I’m using Zoho. It’s pretty cheap and wasn’t hard to set up with my domain.
Proton, Tuta, Mailbox, and Posteo are all good.
Proton and Tuta have free offerings. Posteo and mailbox have the cheapest paid offering, but posteo doesn’t allow custom domains.
Tuta won’t work w/ Thunderbird, but they do have a desktop app.
Proton should work with their bridge.
It works fine for me fwiw
posteo is really cheap but a great service
If you want free tier with good privacy practices, Proton is going to be the best option.
I have several paid webhost accounts already, so I just use those for email. Any important messages (which are increasingly rare) are saved to PDF and stored offline (business/tax/medical info, etc.), and the rest is purged once read/sent.

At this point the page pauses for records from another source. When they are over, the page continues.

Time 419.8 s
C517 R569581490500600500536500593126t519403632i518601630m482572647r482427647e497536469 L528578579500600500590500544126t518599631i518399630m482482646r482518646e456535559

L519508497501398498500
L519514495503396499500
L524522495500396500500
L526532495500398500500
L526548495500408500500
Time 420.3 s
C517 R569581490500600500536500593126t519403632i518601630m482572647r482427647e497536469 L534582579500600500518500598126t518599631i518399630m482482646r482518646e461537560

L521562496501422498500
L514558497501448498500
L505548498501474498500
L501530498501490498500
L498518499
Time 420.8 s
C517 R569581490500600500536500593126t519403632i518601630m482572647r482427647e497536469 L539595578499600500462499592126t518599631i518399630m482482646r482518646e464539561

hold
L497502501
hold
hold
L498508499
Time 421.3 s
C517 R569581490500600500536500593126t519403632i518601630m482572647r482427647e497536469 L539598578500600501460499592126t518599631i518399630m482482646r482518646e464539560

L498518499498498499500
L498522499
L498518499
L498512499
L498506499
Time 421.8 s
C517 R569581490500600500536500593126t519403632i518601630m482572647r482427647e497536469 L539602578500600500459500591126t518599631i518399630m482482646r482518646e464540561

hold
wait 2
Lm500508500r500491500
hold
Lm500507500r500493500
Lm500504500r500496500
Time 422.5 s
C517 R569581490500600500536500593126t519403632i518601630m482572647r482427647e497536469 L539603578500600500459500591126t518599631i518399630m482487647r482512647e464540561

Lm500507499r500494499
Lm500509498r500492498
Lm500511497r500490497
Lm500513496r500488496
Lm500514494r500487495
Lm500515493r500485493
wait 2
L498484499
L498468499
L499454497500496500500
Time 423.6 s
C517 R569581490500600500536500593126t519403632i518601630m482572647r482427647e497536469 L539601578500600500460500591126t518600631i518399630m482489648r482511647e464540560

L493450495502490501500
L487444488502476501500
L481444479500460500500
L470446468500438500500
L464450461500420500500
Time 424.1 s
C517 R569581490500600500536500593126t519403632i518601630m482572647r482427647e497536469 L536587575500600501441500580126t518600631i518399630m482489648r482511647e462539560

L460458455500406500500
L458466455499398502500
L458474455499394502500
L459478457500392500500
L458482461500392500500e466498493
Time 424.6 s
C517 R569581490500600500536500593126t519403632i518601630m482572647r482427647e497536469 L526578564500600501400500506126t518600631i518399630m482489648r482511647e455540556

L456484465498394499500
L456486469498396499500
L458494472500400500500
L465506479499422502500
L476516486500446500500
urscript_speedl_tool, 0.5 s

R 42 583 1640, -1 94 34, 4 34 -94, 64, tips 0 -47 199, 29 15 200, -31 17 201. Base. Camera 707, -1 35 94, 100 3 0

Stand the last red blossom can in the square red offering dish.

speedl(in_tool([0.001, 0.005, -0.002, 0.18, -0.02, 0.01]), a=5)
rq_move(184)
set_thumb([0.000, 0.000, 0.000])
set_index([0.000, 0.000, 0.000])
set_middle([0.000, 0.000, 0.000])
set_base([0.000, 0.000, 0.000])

I have several addresses at cock.li. Uptime is not the best, around 98%, but free. According to their policy they don’t collect any personal data, but they comply with legal requests. https://cock.li/help
You can select from a lot of domains, some of them ar normal like firemail.cc or airmail.cc, some of them are funny like aaathats3as.com, some of them are edgy like cocaine.ninja or national.shitposting.agency, some of them are racist like nuke.africa or hitler.rocks
I have started using Mailbox.org since about a year with several custom domains. Its around 3 €/$ per month for the basic tier which also includes some cloud storage and an online office suite (of which neither I use). I’ve been happy with it.
I assume that your inbox size counts against the cloud storage they provide?
There’s a separate quota for email storage and cloud storage.
About a year ago, I trialed both Proton Mail and Tuta mail. Proton mail worked out better for my needs, but YMMV. 
One nice thing about switching providers is that it gives you the opportunity to rid yourself of years of built-up cruft and spam.